You say inequality is good for growth. I have two words for you. “Latin America”

Why recall this region? Only to point out that inequality is certainly NOT an engine of growth in and of itself. Sure there is inequality in all societies, and that inequality CAN be useful (for instance, migrant workers in the US do a lot of work that US citizens don’t want to do), but extreme inequality can only lead to problems.

My grandmother was of the few members of the wealthy class in Guatemala. Let me assure you that in a society with wide gulfs between the rich and poor, just by having money, you can produce a lot of animosity among those who have none…even if you don’t flaunt it.

July 28, 2005 @ 9:27 am | Comment

The problem with Latin america is not inequality, but the immobility between classes.

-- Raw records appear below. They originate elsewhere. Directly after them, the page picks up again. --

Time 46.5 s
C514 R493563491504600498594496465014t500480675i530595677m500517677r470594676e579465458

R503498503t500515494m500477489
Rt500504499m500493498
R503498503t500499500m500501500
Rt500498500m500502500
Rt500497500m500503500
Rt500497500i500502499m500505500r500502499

The so-called democracy in Latin america institutionized the inequality. The same with Phillipine. The so-called democary favor mid-class and trap the poor people.

As long as there is mobility between classes, people will tolerate the misery as long as they believe their kids will have a good life with better education.

That partly explain why CCP can hold to its power. Despite so much suffering, Chinese mid-aged people pour all their resources in children education. As long as their kids have a better life, most people will accept the legitimacy of CCP and move on.

July 28, 2005 @ 10:32 am | Comment

The current soaring cost for education will post the biggest threat to China system.

Currently annual national exam will allow kids from all family background to compete on a fairly leveling field. As long as you are smart and working hard, you will have a shot to college educaiton and a good life.

Education ladder works similarly in US despite its high income inequality.